Julie Brougham

Personal information
- Born: Julie Claire D'Ath 20 May 1954 Palmerston North, New Zealand
- Died: 9 December 2021 (aged 67) Karere, New Zealand

Sport
- Country: New Zealand
- Sport: Equestrian
- Event: Dressage

Achievements and titles
- World finals: 2018 World Equestrian Games

= Julie Brougham =

New Zealand equestrian (1954–2021)

Julie Claire Brougham (née D'Ath; 20 May 1954 – 9 December 2021) was a New Zealand equestrian, competing in dressage. She became New Zealand's oldest Olympic competitor when she competed at the 2016 Summer Olympics in Rio de Janeiro at age 62.

== Biography ==

=== Early life and major competitions ===
Brougham was born in 1954 in Palmerston North. She began riding horses at age four. Later on, Brougham rode a horse named Vom Feinsten, also called Steiny, who she first met in 2008. Vom Feinsten is a German-bred chestnut horse.

Brougham competed in the individual dressage at the 2016 Summer Olympics in Rio de Janeiro, becoming New Zealand's oldest Olympic competitor at age 62. She was the third-ever New Zealander to compete in dressage at the Olympics. Her score of 68.543 was the best result for any New Zealander at an Olympic grand prix, but was not enough to advance to the next round of competition and she finished 44th.

| Athlete | Horse | Event | Grand Prix |  | Grand Prix Special |  | Grand Prix Freestyle |  | Overall |  |
| Score | Rank | Score | Rank | Technical | Artistic | Score | Rank |
| Julie Brougham | Vom Feinsten | Individual | 68.543 | 44 | did not advance |  |  |  |  |  |

In 2017, Brougham won the grand prix special at the Australian National Championships.
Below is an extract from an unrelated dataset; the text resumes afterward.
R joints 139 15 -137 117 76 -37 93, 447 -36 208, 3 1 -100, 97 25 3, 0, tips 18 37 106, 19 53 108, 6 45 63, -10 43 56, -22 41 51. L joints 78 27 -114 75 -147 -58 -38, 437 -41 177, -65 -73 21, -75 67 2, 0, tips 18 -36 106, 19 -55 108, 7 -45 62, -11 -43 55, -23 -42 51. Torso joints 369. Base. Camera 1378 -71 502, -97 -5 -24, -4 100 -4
In 2018, Brougham won New Zealand's National Dressage Championship, after years of close places. Also in 2018, she competed in the World Equestrian Games, coming 36th. At the time, she was New Zealand's top dressage rider, and also held the Australasian record for grand prix musical freestyle. This was despite a horseriding injury in early 2018, which required a hip replacement.

=== Cancer ===
Brougham was diagnosed with abdominal cancer in October 2018. She was hospitalised with complications after the first round of chemotherapy, and had surgeries to remove her ovaries and fallopian tubes and part of her large bowel. She also had a stoma and collection bag put in, which were permanent. Brougham returned to competition equestrian in September 2019 at the Dressage Central Districts championship show in Palmerston North, and won the event.

Brougham said in 2018 that the Tokyo 2020 Olympics was not a target, as she would not put Steiny, who was aged 15 in 2018, through another intense Olympic campaign. After her illness, competing at those Olympics was expected to be out of the question.

=== Personal life ===
Brougham was married to David, who is an orthopedic surgeon. They have two adult children. She lived in Karere in the Manawatū District at her farm, Karere Bells, just south of Palmerston North.

Brougham died from cancer at her home on 9 December 2021, at the age of 67.